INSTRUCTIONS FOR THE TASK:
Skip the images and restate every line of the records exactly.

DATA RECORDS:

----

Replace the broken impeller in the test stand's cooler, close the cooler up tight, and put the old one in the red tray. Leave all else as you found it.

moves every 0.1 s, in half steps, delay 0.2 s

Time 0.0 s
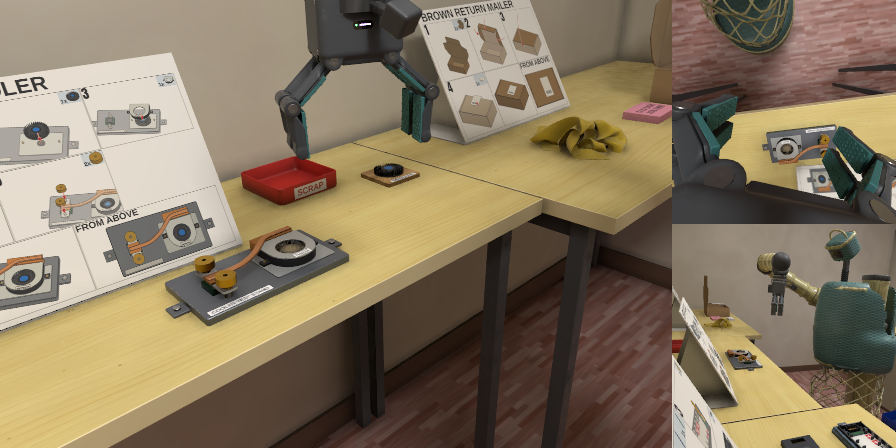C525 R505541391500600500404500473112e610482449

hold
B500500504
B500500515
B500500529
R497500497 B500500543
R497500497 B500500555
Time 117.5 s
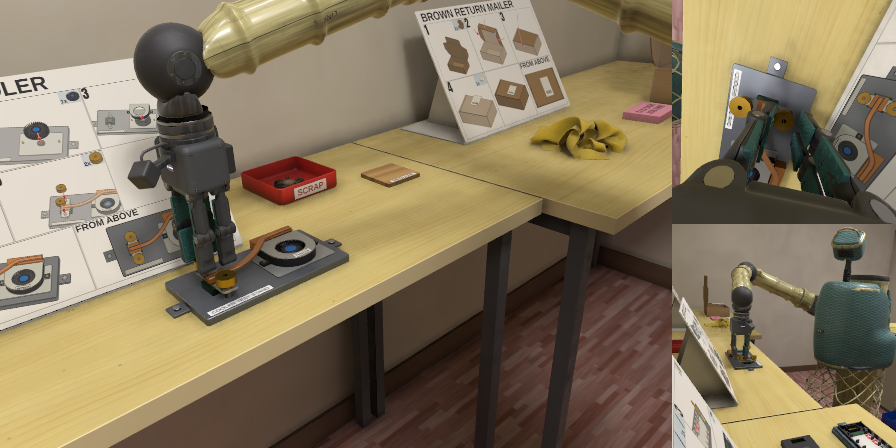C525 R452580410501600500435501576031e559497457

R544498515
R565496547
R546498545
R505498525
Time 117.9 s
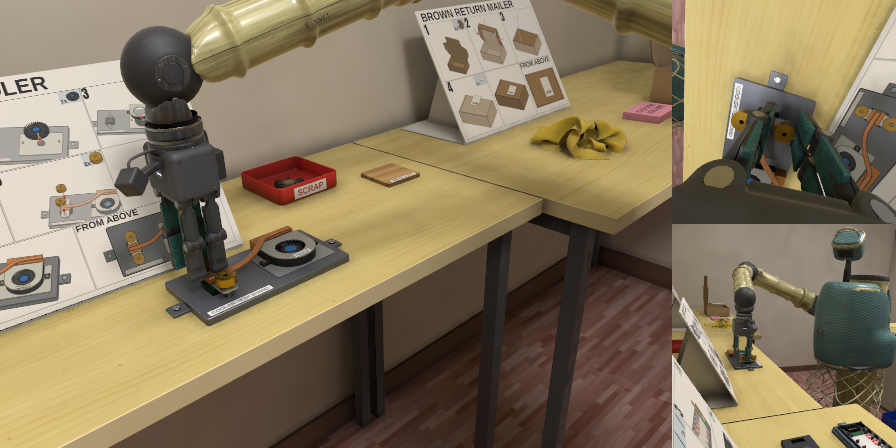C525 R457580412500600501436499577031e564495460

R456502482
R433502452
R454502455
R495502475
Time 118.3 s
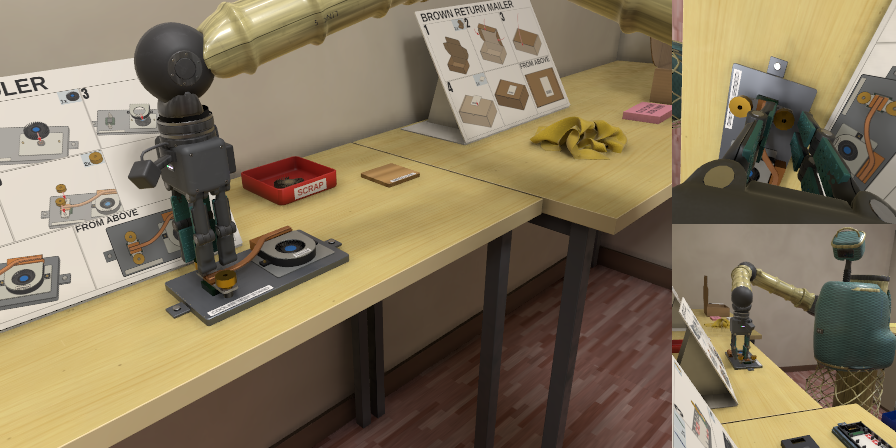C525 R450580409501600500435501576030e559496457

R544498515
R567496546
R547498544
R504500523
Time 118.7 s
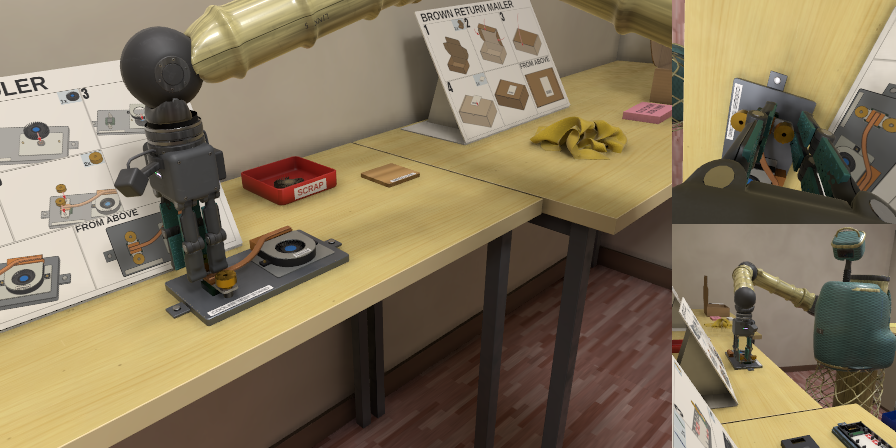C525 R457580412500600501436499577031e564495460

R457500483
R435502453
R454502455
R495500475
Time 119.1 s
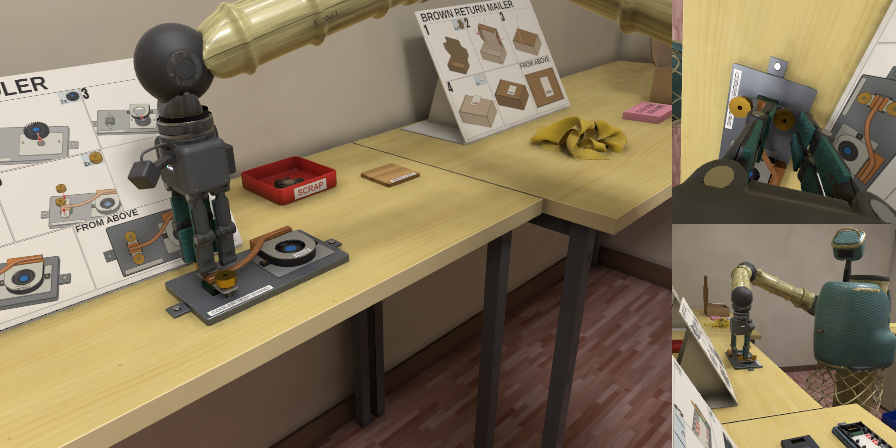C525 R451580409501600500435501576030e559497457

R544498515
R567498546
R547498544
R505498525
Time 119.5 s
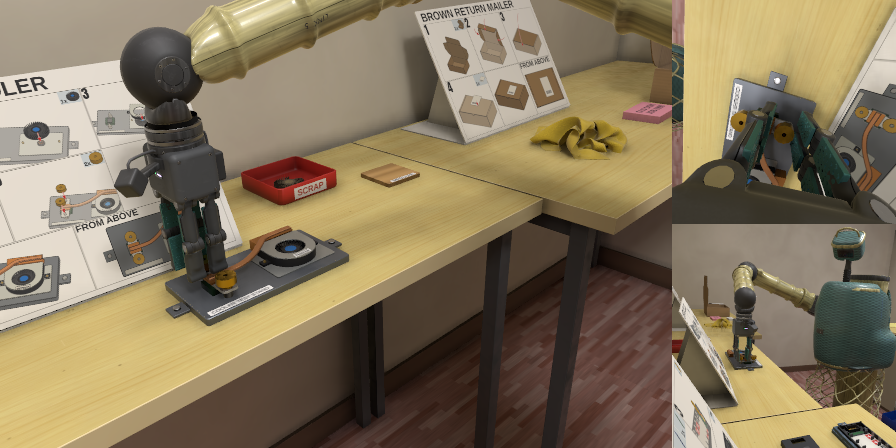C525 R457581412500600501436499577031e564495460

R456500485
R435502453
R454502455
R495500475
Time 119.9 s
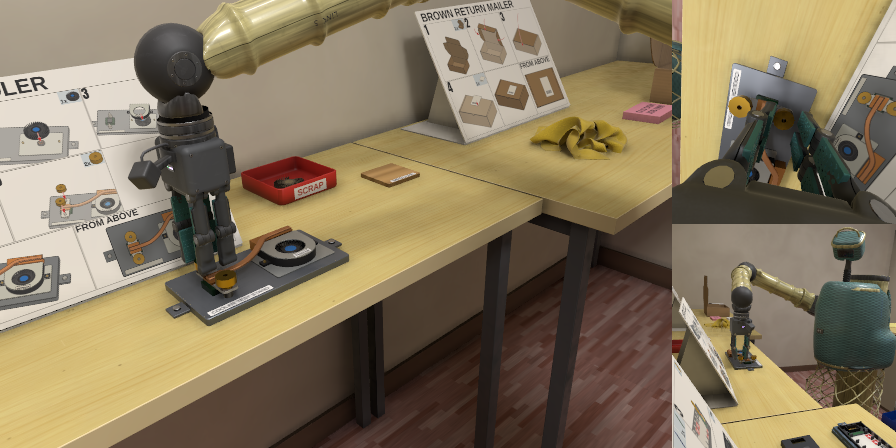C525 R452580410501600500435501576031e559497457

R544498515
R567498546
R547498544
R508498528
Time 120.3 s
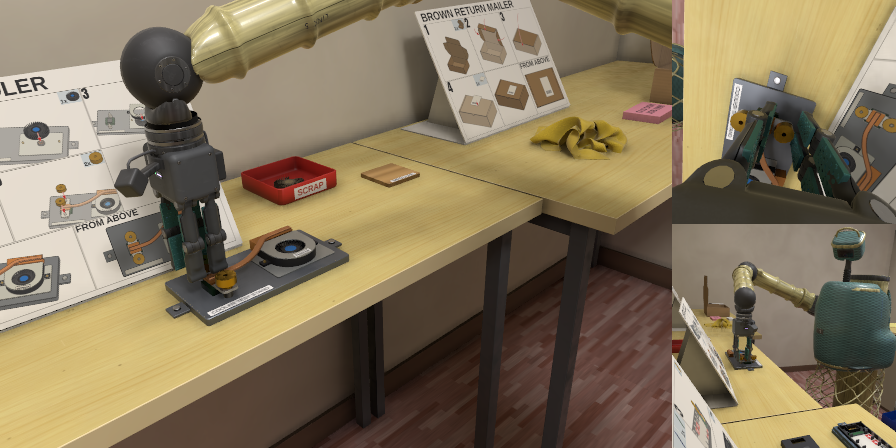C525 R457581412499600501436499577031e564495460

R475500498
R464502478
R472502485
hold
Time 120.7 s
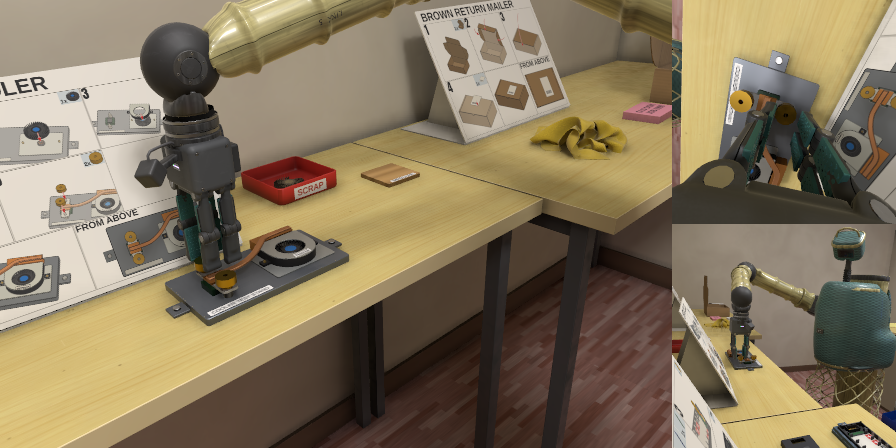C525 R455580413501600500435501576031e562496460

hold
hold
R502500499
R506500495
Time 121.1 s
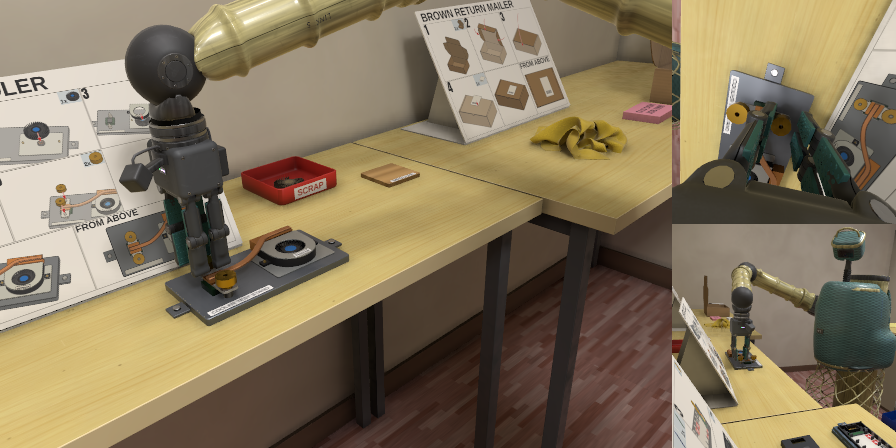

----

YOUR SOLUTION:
Replace the broken impeller in the test stand's cooler, close the cooler up tight, and put the old one in the red tray. Leave all else as you found it.

moves every 0.1 s, in half steps, delay 0.2 s

Time 0.0 s
C525 R505541391500600500404500473112e610482449

hold
B500500504
B500500515
B500500529
R497500497 B500500543
R497500497 B500500555
Time 117.5 s
C525 R452580410501600500435501576031e559497457

R544498515
R565496547
R546498545
R505498525
Time 117.9 s
C525 R457580412500600501436499577031e564495460

R456502482
R433502452
R454502455
R495502475
Time 118.3 s
C525 R450580409501600500435501576030e559496457

R544498515
R567496546
R547498544
R504500523
Time 118.7 s
C525 R457580412500600501436499577031e564495460

R457500483
R435502453
R454502455
R495500475
Time 119.1 s
C525 R451580409501600500435501576030e559497457

R544498515
R567498546
R547498544
R505498525
Time 119.5 s
C525 R457581412500600501436499577031e564495460

R456500485
R435502453
R454502455
R495500475
Time 119.9 s
C525 R452580410501600500435501576031e559497457

R544498515
R567498546
R547498544
R508498528
Time 120.3 s
C525 R457581412499600501436499577031e564495460

R475500498
R464502478
R472502485
hold
Time 120.7 s
C525 R455580413501600500435501576031e562496460

hold
hold
R502500499
R506500495
Time 121.1 s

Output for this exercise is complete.